For most nonlinear models the induced model for observed data (4) does not have an explicit form. A procedure to avoid this problem is to use a two-stage approach with the following components: 1) produce predictors of ξ_i, say b ξ̂_i, based on the exposure model (3); and 2) estimate the parameters of the outcome model (2) by replacing ξ_i with ξ̂_i. It is reasonable to use the best linear unbiased predictor (BLUP) of ξ_i, ξ̂_i = m(W_i), but other predictors could also be used. For example, for the single-level functional model Müller and Stadtmüller [31] used ${\hat{ξ}}_{i k} = \int_{0}^{1} W_{i} (t) ψ_{k} (t) d t$ , which are unbiased predictors of ξ_ik. Such estimators have even higher variance than Σ_i because they do not borrow strength across subjects. This may lead to estimation bias and misspecified variability. The problem is especially serious in multilevel functional models as we discuss below.

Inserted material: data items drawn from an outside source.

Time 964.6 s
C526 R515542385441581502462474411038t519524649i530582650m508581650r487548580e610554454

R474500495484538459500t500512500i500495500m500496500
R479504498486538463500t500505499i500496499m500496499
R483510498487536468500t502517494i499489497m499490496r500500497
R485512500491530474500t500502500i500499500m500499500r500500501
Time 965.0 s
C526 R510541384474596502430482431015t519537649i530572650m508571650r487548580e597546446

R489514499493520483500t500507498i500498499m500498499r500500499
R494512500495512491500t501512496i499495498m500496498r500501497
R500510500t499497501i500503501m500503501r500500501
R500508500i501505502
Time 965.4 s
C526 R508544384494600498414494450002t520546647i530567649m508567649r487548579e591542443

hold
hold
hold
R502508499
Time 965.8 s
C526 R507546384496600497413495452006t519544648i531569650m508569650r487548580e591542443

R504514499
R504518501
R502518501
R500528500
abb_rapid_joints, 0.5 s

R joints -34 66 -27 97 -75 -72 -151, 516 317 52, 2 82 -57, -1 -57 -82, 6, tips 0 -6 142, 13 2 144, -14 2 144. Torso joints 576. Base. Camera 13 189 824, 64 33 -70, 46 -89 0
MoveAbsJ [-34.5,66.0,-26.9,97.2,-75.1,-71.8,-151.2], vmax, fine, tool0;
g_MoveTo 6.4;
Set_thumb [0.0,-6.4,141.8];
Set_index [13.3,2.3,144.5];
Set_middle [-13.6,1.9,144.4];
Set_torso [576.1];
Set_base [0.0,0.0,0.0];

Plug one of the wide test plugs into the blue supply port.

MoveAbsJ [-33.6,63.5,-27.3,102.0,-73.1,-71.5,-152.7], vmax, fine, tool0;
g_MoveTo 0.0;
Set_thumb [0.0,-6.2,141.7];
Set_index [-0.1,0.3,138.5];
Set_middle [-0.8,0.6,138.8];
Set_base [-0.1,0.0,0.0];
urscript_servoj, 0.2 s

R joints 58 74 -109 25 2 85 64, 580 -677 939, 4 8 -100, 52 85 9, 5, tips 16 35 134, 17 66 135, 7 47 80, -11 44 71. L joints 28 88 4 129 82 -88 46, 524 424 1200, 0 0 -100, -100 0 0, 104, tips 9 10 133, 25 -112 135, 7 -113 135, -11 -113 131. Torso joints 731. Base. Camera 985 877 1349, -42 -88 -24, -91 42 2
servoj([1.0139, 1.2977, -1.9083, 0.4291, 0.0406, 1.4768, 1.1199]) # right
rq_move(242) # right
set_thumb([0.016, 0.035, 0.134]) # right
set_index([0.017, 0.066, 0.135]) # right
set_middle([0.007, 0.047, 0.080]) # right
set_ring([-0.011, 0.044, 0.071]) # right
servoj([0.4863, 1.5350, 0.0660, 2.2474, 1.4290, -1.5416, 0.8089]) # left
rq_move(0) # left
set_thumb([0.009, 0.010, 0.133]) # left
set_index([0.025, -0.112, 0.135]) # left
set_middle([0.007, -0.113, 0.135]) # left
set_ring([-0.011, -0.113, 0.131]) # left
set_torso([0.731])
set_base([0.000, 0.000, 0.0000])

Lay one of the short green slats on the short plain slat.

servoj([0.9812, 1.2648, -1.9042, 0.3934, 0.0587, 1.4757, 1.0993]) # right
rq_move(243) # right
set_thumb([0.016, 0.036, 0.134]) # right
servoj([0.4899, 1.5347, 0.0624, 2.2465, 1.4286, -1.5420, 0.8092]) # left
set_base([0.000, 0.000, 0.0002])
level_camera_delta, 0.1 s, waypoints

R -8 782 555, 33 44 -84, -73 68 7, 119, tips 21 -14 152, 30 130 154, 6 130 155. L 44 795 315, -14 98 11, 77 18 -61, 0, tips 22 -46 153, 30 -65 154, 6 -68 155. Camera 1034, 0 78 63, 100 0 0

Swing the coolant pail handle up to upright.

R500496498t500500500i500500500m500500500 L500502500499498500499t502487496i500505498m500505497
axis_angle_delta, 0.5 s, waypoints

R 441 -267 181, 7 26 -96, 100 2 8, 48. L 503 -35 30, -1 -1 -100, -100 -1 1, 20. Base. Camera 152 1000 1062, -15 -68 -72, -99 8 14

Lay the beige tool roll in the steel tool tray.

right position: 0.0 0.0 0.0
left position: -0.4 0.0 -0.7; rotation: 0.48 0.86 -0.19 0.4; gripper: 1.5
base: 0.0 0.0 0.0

Consider, for example, the outcome model Y_i|ξ_i, Z_i ~ Bernoulli(p_i), where $Φ^{- 1} (p_{i}) = ξ_{i}^{t} β + Z_{i}^{t} γ$ , and Φ(·) is the cumulative distribution function of a standard normal distribution. Under the normality assumption of the distribution of ξ_i it follows that the induced model for observed data is Y_i|W_i, Z_i ~ Bernoulli(q_i), where

Φ^{- 1} (q_{i}) = {m^{t} (W_{i}) β + Z_{i}^{t} γ} / {(1 + β^{t} \sum_{i} β)}^{1 / 2} .

(5)

Thus, using the two-stage procedure, where ξ_i is simply replaced by m^t(W_i), leads to biased estimators with misspecified variability for β and γ. The size of these effects is controlled by β^tΣ_iβ.

There are important potential differences between joint and two-stage analyses in a multilevel functional regression context. Indeed, the term $\sum_{l = 1}^{L} ζ_{ijl} ψ_{l}^{(2)} (t)$ in equation (3) quantifies the visit/subject-specific deviations from the subject specific mean. This variability is typically large and makes estimation of the subject-specific scores, ξ_i, difficult even when the functions are perfectly observed, that is when $σ_{ε}^{2} = 0$ . Thus, the effects of variability on bias in a two-stage procedure can be severe, especially when the within-subject variability is large compared to the between-subject variability. In the next section we provide the technical details associated with a two-stage procedure and provide a simple example to build up the intuition.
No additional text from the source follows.